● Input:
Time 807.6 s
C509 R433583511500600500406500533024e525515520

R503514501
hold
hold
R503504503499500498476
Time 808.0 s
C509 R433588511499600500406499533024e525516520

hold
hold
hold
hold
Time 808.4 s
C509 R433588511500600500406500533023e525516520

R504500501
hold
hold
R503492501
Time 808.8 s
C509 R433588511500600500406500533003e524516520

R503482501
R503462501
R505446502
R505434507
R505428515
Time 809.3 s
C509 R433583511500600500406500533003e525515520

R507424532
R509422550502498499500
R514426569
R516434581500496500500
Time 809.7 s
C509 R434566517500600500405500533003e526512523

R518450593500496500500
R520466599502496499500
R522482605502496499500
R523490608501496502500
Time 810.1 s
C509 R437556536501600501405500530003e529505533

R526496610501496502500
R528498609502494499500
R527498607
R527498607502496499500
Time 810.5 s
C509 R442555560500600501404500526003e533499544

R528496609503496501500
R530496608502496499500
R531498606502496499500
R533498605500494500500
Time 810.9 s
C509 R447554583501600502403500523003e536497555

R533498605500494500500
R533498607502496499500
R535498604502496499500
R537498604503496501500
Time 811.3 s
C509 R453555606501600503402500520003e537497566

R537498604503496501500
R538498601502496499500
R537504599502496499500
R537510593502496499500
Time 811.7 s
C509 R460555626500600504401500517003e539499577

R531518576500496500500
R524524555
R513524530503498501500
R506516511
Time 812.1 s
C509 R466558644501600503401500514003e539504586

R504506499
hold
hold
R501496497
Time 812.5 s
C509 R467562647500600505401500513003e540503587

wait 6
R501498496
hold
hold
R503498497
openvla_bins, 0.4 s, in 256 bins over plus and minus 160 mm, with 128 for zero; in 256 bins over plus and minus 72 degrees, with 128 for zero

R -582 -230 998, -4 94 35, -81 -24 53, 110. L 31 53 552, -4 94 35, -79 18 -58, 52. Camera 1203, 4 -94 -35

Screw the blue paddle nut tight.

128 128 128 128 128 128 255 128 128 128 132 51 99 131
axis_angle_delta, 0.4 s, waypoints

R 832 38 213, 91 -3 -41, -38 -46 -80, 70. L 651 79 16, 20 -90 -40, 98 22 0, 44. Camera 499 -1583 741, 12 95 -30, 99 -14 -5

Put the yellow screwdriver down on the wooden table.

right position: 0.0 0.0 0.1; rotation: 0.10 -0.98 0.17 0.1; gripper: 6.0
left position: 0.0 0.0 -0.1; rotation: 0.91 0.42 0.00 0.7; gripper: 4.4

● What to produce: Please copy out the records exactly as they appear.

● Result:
Time 807.6 s
C509 R433583511500600500406500533024e525515520

R503514501
hold
hold
R503504503499500498476
Time 808.0 s
C509 R433588511499600500406499533024e525516520

hold
hold
hold
hold
Time 808.4 s
C509 R433588511500600500406500533023e525516520

R504500501
hold
hold
R503492501
Time 808.8 s
C509 R433588511500600500406500533003e524516520

R503482501
R503462501
R505446502
R505434507
R505428515
Time 809.3 s
C509 R433583511500600500406500533003e525515520

R507424532
R509422550502498499500
R514426569
R516434581500496500500
Time 809.7 s
C509 R434566517500600500405500533003e526512523

R518450593500496500500
R520466599502496499500
R522482605502496499500
R523490608501496502500
Time 810.1 s
C509 R437556536501600501405500530003e529505533

R526496610501496502500
R528498609502494499500
R527498607
R527498607502496499500
Time 810.5 s
C509 R442555560500600501404500526003e533499544

R528496609503496501500
R530496608502496499500
R531498606502496499500
R533498605500494500500
Time 810.9 s
C509 R447554583501600502403500523003e536497555

R533498605500494500500
R533498607502496499500
R535498604502496499500
R537498604503496501500
Time 811.3 s
C509 R453555606501600503402500520003e537497566

R537498604503496501500
R538498601502496499500
R537504599502496499500
R537510593502496499500
Time 811.7 s
C509 R460555626500600504401500517003e539499577

R531518576500496500500
R524524555
R513524530503498501500
R506516511
Time 812.1 s
C509 R466558644501600503401500514003e539504586

R504506499
hold
hold
R501496497
Time 812.5 s
C509 R467562647500600505401500513003e540503587

wait 6
R501498496
hold
hold
R503498497
openvla_bins, 0.4 s, in 256 bins over plus and minus 160 mm, with 128 for zero; in 256 bins over plus and minus 72 degrees, with 128 for zero

R -582 -230 998, -4 94 35, -81 -24 53, 110. L 31 53 552, -4 94 35, -79 18 -58, 52. Camera 1203, 4 -94 -35

Screw the blue paddle nut tight.

128 128 128 128 128 128 255 128 128 128 132 51 99 131
axis_angle_delta, 0.4 s, waypoints

R 832 38 213, 91 -3 -41, -38 -46 -80, 70. L 651 79 16, 20 -90 -40, 98 22 0, 44. Camera 499 -1583 741, 12 95 -30, 99 -14 -5

Put the yellow screwdriver down on the wooden table.

right position: 0.0 0.0 0.1; rotation: 0.10 -0.98 0.17 0.1; gripper: 6.0
left position: 0.0 0.0 -0.1; rotation: 0.91 0.42 0.00 0.7; gripper: 4.4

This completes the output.